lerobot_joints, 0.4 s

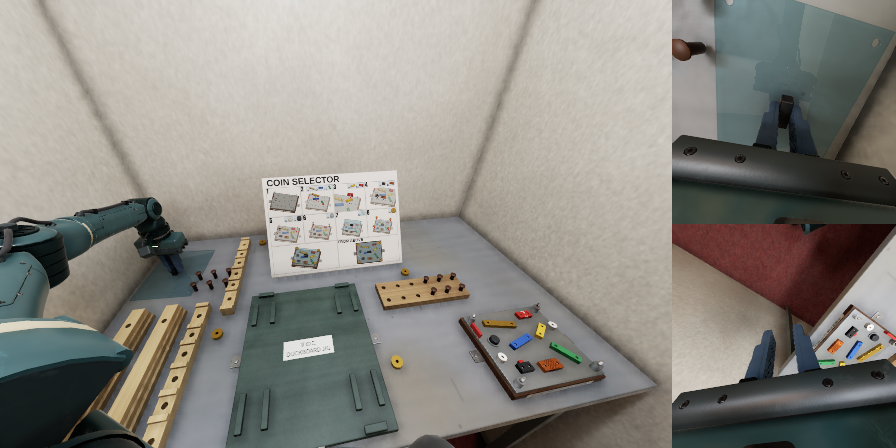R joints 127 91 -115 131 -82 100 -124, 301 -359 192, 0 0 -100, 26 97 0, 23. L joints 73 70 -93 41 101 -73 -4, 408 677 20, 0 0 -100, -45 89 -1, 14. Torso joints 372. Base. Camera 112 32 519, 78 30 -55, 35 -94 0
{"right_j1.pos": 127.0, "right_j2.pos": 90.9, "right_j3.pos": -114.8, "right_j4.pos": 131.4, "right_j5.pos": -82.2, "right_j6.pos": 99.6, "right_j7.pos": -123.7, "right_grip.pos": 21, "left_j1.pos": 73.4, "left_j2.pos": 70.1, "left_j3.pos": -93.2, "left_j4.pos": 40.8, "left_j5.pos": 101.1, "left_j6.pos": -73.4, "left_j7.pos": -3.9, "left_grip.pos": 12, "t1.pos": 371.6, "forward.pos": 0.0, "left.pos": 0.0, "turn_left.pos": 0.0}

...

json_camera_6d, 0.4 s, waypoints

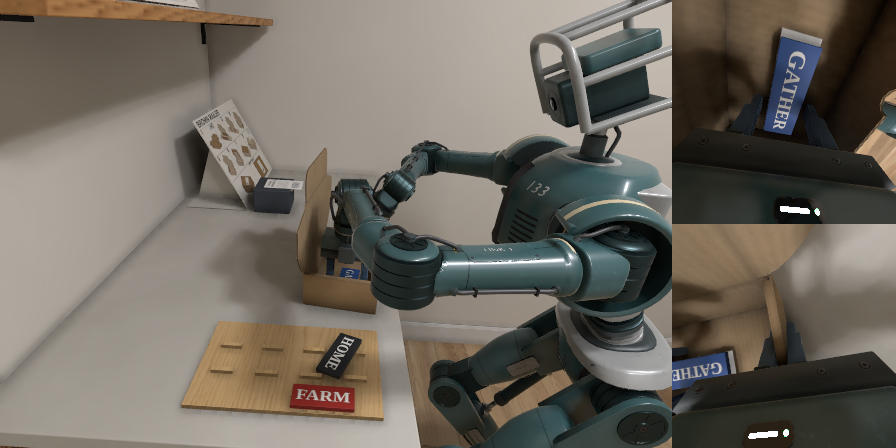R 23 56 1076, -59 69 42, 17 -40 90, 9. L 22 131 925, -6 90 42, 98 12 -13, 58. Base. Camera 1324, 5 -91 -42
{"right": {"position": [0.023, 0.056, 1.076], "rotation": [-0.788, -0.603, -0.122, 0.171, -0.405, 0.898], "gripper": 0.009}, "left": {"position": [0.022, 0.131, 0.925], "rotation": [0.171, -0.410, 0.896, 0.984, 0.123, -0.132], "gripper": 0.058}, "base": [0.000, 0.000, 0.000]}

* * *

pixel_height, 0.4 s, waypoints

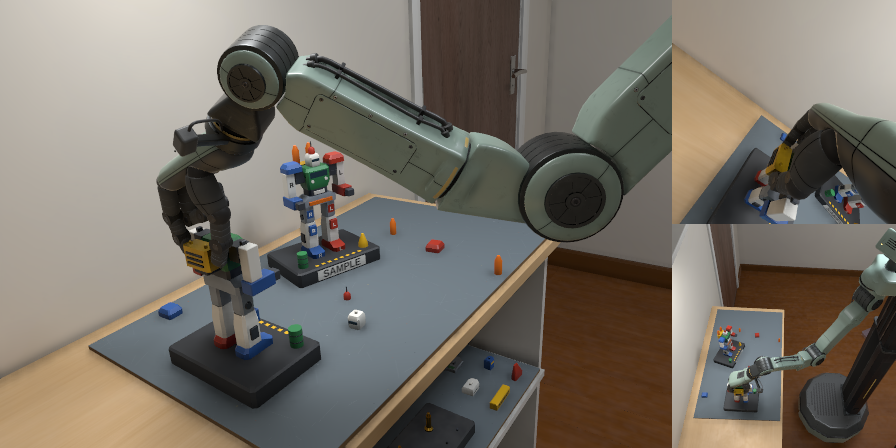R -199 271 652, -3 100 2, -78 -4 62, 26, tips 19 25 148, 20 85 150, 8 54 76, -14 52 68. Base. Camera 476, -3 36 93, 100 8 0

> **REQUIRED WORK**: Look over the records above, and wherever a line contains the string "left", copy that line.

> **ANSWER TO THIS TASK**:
{"right_j1.pos": 127.0, "right_j2.pos": 90.9, "right_j3.pos": -114.8, "right_j4.pos": 131.4, "right_j5.pos": -82.2, "right_j6.pos": 99.6, "right_j7.pos": -123.7, "right_grip.pos": 21, "left_j1.pos": 73.4, "left_j2.pos": 70.1, "left_j3.pos": -93.2, "left_j4.pos": 40.8, "left_j5.pos": 101.1, "left_j6.pos": -73.4, "left_j7.pos": -3.9, "left_grip.pos": 12, "t1.pos": 371.6, "forward.pos": 0.0, "left.pos": 0.0, "turn_left.pos": 0.0}
{"right": {"position": [0.023, 0.056, 1.076], "rotation": [-0.788, -0.603, -0.122, 0.171, -0.405, 0.898], "gripper": 0.009}, "left": {"position": [0.022, 0.131, 0.925], "rotation": [0.171, -0.410, 0.896, 0.984, 0.123, -0.132], "gripper": 0.058}, "base": [0.000, 0.000, 0.000]}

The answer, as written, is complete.